The sequencing matters enormously. Whoever lists first sets the valuation benchmark for pure-play AI companies globally. Goldman Sachs analysts project total 2026 US IPO proceeds could hit $160 billion, four times 2025 levels, and OpenAI and Anthropic together could account for a significant chunk of that.
There's a wrinkle for OpenAI though. It still needs to complete its structural transformation from a non-profit to a for-profit public benefit corporation (PBC). Analysts have flagged a $207 billion funding gap through 2030 and noted that ChatGPT user growth has stalled around 900 million, below internal targets. That's not a dealbreaker, but it's a risk investors will price in.
India Angle: Indian investors don't yet have direct access to pre-IPO shares of either company, but platforms like INDmoney and Vested Finance offer US stock investing. Once listed, both stocks will be accessible via these routes. More immediately, watch how Nifty IT and tech-heavy US ETFs like Mirae Asset NYSE FANG+ETF react to IPO news.
Why This Changes the AI Investment Map
Here's what should concern, and excite, us as Indian investors. The Magnificent 7 (Apple, Microsoft, Nvidia, Alphabet, Amazon, Meta, Tesla) have acted as proxy AI plays for retail investors globally. Once OpenAI and Anthropic list as standalone entities, money will rotate. Microsoft, which holds a major stake in OpenAI, and Amazon, which has committed $5 billion to Anthropic's latest round, face mark-to-market events that could trigger outflows from their stocks.

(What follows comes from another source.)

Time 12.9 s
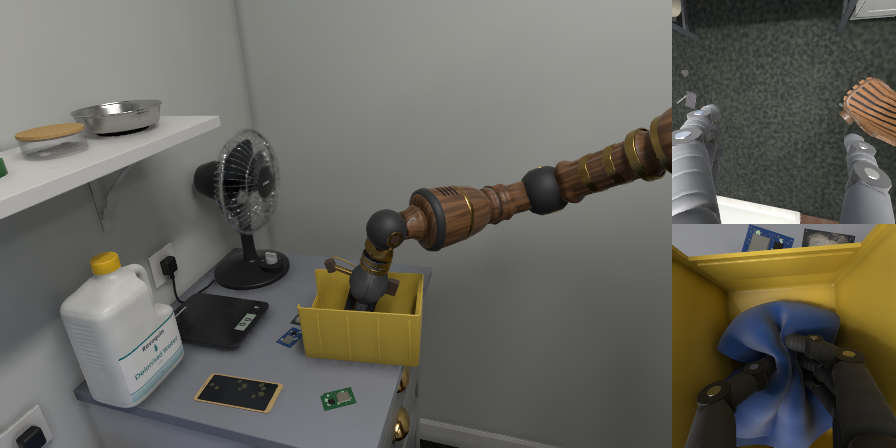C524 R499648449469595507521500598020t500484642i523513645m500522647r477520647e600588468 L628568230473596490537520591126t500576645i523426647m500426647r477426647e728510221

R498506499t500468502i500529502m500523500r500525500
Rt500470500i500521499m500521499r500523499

For Indian IT companies, this creates a dual narrative. On one hand, rising AI adoption means more enterprise software spending, good for companies like Infosys and Wipro that are building AI service layers. On the other, if AI models automate the kind of work these firms sell, the long-term disruption risk is real. TCS was trading at roughly 23x PE as recently as Q1 2026, in a world where Anthropic lists at 20x revenue and posts operating profits in Q2, that multiple conversation is going to get uncomfortable.
The Bottomline: Place Your Bets Carefully
Two companies with combined revenues approaching $70 billion annualised, racing toward a trillion-dollar valuation each, in the middle of the most significant technology shift since the internet, that is not background noise. It is the headline.
As investors, our job is not to chase the IPO pop (which could be significant but also fleeting). The smarter play is to understand what these listings signal: AI infrastructure is maturing, enterprise adoption is accelerating, and the valuation language of tech has permanently changed.
Watch the IPO filings. Watch the S-1 revenue disclosures carefully, especially gross margins and customer concentration. And watch what happens to Nvidia, which supplies chips to both companies. If this race ends in a trillion-dollar listing, every piece of the AI supply chain moves with it, and some of that story will be written right here in Indian markets too.